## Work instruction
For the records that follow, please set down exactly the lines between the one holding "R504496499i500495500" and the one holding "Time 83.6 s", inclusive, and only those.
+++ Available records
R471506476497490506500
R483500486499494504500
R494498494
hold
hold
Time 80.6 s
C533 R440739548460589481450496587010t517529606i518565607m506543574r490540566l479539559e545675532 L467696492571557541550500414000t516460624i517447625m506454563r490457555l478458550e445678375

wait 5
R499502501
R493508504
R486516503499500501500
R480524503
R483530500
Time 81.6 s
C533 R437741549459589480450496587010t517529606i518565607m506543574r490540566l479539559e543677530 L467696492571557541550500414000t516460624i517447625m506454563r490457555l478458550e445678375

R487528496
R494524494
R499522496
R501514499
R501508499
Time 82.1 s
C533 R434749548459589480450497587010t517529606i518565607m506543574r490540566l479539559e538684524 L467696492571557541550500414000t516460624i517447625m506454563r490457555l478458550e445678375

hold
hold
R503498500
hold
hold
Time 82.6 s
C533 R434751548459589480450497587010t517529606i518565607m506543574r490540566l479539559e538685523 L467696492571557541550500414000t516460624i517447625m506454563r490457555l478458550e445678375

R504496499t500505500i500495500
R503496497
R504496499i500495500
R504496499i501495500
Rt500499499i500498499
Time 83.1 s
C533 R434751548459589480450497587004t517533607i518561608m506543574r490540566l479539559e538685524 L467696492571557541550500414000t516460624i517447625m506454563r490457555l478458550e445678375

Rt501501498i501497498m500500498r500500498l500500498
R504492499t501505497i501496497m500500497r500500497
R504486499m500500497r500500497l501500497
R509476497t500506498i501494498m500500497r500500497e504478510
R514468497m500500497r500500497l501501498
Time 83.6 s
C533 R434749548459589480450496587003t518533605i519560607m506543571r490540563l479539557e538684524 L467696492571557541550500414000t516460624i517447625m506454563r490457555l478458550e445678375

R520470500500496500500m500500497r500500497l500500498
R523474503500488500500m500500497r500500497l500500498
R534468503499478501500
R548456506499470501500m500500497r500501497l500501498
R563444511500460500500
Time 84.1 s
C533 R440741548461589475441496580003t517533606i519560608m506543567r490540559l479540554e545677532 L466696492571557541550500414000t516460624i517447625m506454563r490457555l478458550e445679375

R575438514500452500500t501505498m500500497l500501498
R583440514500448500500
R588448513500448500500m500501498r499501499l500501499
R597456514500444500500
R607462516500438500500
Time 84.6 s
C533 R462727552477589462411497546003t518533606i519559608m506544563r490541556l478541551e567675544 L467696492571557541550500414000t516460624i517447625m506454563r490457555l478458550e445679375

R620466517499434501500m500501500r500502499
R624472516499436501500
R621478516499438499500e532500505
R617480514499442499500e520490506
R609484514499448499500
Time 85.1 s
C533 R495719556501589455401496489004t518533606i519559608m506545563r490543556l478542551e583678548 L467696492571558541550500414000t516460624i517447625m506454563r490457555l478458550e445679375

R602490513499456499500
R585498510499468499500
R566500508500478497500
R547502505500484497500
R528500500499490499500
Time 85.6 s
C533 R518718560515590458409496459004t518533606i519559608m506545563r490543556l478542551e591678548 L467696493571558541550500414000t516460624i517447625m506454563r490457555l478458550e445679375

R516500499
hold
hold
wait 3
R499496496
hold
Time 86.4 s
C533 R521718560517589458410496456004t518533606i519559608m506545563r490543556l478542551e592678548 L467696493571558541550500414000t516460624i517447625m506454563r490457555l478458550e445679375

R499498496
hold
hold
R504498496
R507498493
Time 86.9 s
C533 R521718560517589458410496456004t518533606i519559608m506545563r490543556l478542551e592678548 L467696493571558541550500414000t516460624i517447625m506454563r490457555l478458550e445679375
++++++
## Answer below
R504496499i500495500
R504496499i501495500
Rt500499499i500498499
Time 83.1 s
C533 R434751548459589480450497587004t517533607i518561608m506543574r490540566l479539559e538685524 L467696492571557541550500414000t516460624i517447625m506454563r490457555l478458550e445678375

Rt501501498i501497498m500500498r500500498l500500498
R504492499t501505497i501496497m500500497r500500497
R504486499m500500497r500500497l501500497
R509476497t500506498i501494498m500500497r500500497e504478510
R514468497m500500497r500500497l501501498
Time 83.6 s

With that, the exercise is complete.